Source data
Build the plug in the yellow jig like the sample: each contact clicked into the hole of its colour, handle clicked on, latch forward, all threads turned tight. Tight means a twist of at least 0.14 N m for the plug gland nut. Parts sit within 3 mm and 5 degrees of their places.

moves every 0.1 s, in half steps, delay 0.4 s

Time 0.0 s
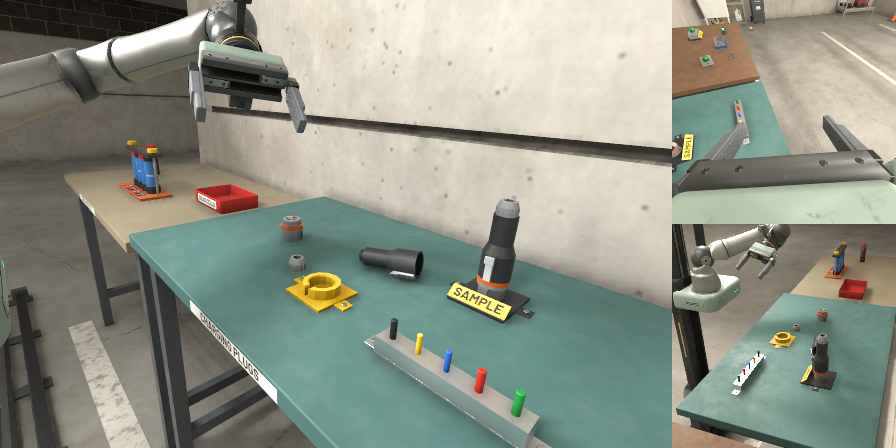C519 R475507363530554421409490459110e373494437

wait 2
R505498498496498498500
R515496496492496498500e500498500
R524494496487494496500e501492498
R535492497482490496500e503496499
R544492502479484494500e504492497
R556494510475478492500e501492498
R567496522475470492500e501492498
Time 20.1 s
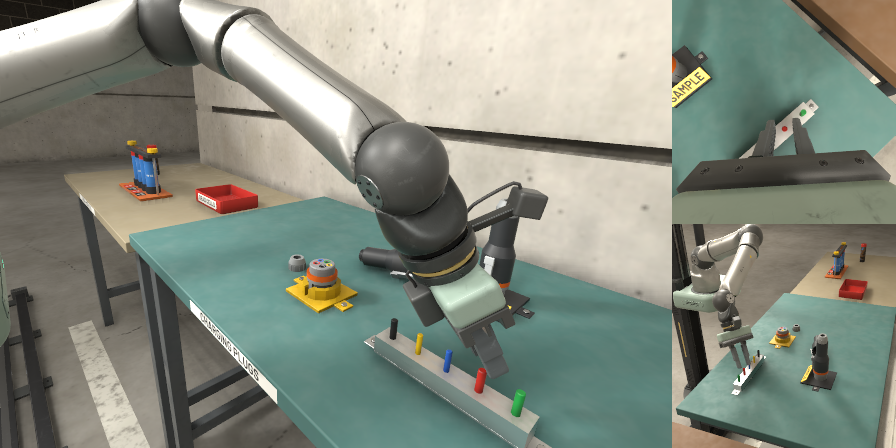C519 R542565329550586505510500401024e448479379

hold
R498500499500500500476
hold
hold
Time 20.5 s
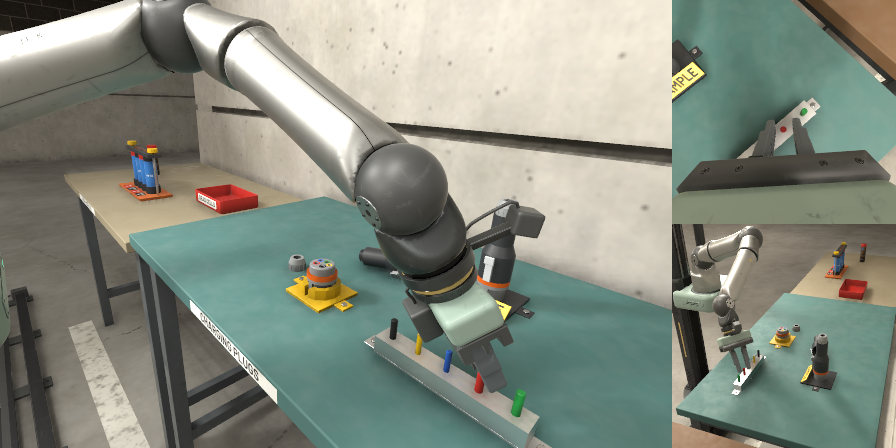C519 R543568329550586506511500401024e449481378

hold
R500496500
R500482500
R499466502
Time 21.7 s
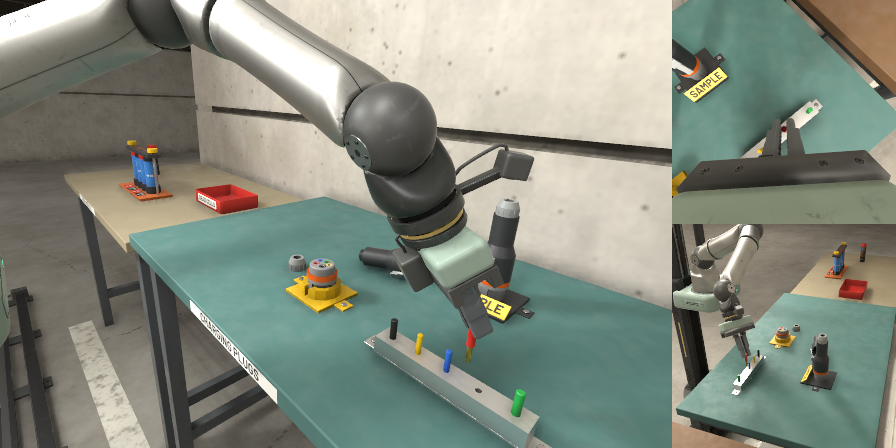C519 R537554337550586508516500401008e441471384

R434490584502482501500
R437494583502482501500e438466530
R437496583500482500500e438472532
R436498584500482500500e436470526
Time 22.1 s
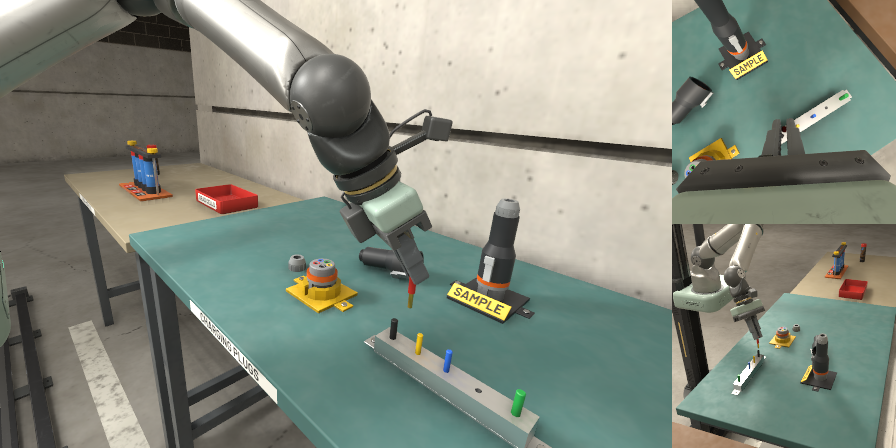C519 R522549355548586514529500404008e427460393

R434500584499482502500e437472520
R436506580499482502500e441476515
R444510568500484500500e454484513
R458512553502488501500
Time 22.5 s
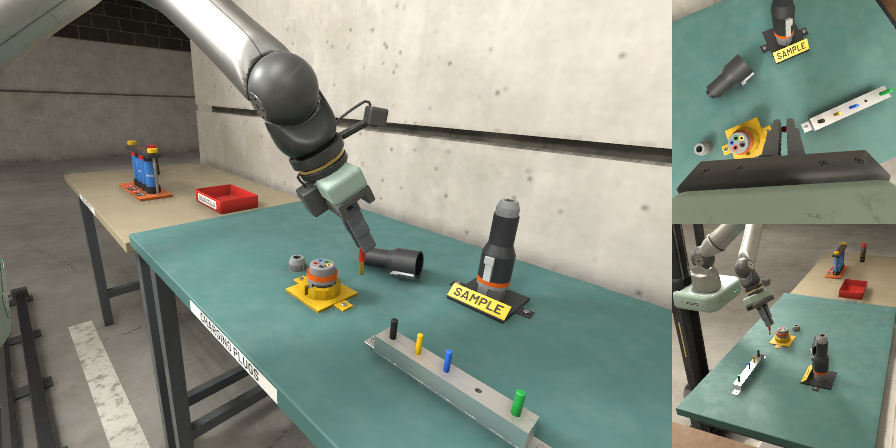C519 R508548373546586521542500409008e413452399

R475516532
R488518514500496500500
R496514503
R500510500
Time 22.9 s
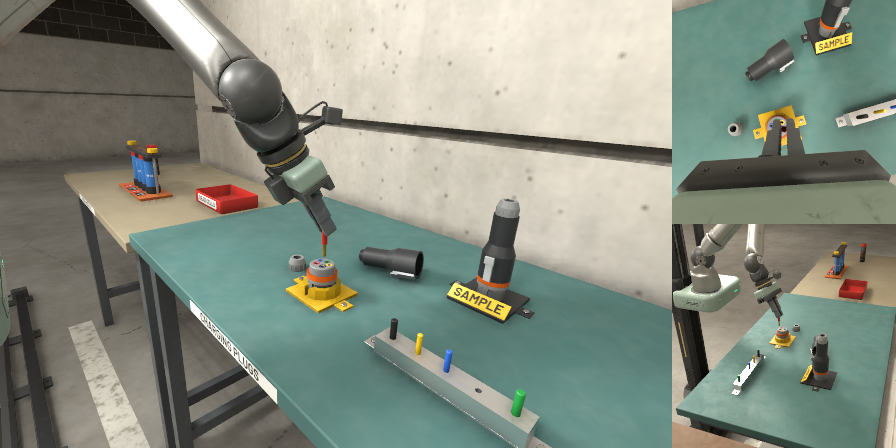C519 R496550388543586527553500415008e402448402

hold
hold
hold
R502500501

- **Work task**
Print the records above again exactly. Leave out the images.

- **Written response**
Build the plug in the yellow jig like the sample: each contact clicked into the hole of its colour, handle clicked on, latch forward, all threads turned tight. Tight means a twist of at least 0.14 N m for the plug gland nut. Parts sit within 3 mm and 5 degrees of their places.

moves every 0.1 s, in half steps, delay 0.4 s

Time 0.0 s
C519 R475507363530554421409490459110e373494437

wait 2
R505498498496498498500
R515496496492496498500e500498500
R524494496487494496500e501492498
R535492497482490496500e503496499
R544492502479484494500e504492497
R556494510475478492500e501492498
R567496522475470492500e501492498
Time 20.1 s
C519 R542565329550586505510500401024e448479379

hold
R498500499500500500476
hold
hold
Time 20.5 s
C519 R543568329550586506511500401024e449481378

hold
R500496500
R500482500
R499466502
Time 21.7 s
C519 R537554337550586508516500401008e441471384

R434490584502482501500
R437494583502482501500e438466530
R437496583500482500500e438472532
R436498584500482500500e436470526
Time 22.1 s
C519 R522549355548586514529500404008e427460393

R434500584499482502500e437472520
R436506580499482502500e441476515
R444510568500484500500e454484513
R458512553502488501500
Time 22.5 s
C519 R508548373546586521542500409008e413452399

R475516532
R488518514500496500500
R496514503
R500510500
Time 22.9 s
C519 R496550388543586527553500415008e402448402

hold
hold
hold
R502500501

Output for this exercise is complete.